Democrats can exploit Trump’s global failures at election

13 March 2020

Trump did away with pandemic prevention planning and resources, and then fiddled while the crisis spread into the US.

United States President Donald Trump's poor relations with foreign allies, reputation as a "bad deal maker" and failure to prepare for the global coronavirus outbreak could be deciding factors at the 2020 US election, according to ANU Visiting Professor Bruce Jentleson.

Professor Jentleson served as the Senior Advisor to the US State Department Policy Planning Director from 2009 to 2011, a senior foreign policy advisor in the Clinton administration in 1993-94 and to Vice President Al Gore during the 2000 US presidential election.

Professor Jentleson said he expects the Democratic Party to focus their foreign policy campaign on "the damage Trump has done to America's relations with so many allies".

"This isn't just hurt feelings, but detrimental to America's own security," he said.

Professor Jentleson said that while domestic issues will be most important, enough voters focus on foreign policy that it could prove decisive in a close election.
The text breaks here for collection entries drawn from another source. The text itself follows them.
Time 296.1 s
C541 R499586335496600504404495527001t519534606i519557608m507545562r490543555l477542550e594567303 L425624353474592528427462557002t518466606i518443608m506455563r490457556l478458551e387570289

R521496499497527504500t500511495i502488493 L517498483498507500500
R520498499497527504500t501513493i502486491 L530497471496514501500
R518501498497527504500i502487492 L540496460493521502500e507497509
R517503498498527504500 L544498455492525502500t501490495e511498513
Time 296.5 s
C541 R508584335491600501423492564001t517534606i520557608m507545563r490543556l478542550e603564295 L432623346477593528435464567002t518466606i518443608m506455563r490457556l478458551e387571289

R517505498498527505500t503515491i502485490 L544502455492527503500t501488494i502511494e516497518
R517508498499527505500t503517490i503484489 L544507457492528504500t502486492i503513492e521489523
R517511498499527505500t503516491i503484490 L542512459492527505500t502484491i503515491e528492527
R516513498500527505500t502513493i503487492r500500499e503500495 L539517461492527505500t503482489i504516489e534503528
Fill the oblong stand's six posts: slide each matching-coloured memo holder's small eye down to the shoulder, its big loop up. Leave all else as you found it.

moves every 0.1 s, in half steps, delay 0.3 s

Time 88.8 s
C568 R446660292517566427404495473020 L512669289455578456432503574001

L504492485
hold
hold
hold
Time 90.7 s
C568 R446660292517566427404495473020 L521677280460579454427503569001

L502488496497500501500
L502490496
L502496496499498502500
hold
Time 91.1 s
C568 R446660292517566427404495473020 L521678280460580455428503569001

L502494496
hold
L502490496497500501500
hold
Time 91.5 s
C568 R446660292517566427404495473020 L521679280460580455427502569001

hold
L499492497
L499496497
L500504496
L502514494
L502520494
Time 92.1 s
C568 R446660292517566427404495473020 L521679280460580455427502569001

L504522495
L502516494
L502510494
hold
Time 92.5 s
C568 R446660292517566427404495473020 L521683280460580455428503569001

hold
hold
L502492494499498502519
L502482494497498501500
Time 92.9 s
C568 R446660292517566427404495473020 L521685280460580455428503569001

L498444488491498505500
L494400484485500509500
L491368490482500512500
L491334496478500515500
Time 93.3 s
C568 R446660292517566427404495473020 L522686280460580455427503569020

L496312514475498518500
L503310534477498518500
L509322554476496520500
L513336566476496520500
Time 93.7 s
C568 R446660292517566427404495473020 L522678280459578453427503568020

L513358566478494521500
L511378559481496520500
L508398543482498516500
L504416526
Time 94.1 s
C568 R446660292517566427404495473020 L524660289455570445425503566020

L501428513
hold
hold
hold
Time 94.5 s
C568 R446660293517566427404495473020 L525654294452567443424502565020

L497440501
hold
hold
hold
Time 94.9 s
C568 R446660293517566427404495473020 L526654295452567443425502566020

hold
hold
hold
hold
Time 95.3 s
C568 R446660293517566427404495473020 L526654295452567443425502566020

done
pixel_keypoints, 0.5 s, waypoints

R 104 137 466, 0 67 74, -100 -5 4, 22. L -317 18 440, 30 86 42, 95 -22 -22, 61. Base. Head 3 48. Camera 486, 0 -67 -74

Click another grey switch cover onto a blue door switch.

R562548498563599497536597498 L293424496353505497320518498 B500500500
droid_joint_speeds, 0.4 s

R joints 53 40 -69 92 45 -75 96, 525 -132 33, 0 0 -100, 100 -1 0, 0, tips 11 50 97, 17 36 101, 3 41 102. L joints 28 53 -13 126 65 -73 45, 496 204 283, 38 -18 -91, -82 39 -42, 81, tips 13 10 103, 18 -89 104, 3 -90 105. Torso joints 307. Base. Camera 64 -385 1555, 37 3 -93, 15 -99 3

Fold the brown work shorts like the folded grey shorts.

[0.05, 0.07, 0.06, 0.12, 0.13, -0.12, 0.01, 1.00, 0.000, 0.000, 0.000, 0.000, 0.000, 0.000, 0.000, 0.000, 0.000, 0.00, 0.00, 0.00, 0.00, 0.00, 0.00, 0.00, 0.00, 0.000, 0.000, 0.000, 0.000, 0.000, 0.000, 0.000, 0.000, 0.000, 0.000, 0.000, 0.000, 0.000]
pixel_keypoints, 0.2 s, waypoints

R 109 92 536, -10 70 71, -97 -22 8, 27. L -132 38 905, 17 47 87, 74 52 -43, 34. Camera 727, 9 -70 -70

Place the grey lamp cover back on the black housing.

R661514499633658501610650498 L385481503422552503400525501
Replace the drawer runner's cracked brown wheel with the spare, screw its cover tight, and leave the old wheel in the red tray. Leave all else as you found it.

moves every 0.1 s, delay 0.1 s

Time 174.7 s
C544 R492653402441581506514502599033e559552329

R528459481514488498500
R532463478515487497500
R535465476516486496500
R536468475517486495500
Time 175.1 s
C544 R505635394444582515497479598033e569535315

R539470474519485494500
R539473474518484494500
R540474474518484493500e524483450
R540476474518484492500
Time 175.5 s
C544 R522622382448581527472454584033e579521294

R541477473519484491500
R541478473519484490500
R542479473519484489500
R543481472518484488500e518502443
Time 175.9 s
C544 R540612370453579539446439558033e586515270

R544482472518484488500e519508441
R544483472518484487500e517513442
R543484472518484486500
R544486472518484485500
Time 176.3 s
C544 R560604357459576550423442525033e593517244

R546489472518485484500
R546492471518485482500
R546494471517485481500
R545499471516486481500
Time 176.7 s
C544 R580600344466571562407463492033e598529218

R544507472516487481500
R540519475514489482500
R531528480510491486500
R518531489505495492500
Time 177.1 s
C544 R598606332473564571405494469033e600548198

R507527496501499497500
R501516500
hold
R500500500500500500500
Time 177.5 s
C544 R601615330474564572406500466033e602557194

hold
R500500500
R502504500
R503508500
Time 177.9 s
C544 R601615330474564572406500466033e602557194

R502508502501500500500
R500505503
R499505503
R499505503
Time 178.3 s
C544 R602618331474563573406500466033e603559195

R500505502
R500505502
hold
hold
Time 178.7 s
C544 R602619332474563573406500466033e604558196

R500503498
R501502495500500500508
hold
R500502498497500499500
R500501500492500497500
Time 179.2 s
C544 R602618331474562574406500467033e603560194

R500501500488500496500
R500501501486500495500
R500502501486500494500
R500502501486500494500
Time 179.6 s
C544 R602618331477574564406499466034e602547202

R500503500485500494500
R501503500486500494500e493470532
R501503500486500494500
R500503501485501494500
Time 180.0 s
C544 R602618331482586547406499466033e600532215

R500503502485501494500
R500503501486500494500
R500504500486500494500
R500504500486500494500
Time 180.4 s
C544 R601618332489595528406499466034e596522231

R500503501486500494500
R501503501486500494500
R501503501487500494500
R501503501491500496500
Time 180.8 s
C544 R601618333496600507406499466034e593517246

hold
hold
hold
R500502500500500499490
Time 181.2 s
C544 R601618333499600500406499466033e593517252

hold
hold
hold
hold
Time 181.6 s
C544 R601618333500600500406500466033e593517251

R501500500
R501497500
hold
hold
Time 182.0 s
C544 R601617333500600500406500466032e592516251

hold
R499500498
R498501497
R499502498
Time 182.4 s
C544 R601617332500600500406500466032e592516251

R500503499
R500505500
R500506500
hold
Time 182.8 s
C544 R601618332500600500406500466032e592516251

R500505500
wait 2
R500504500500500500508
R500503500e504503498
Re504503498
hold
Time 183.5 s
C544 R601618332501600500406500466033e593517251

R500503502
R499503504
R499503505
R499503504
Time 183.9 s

He also anticipates seeing COVID-19 make an appearance during the 2020 election.

"Trump did away with pandemic prevention planning and resources, and then fiddled while the crisis spread into the US," he said.

Professor Jentleson said that another presidential term for Trump would spell trouble for the rest of the world.

"In Europe as well as Australia, the dominant message is that four more years of Trump will do irreparable damage to alliances and partnerships," he said.

"In the Middle East, it'll make Israeli-Palestinian peace not just difficult but impossible, and risks war with Iran and more terrorism."

Professor Jentleson holds a PhD from Cornell University and now serves as the William Preston Few Professor of Public Policy and Professor of Political Science at Duke University in Durham, North Carolina.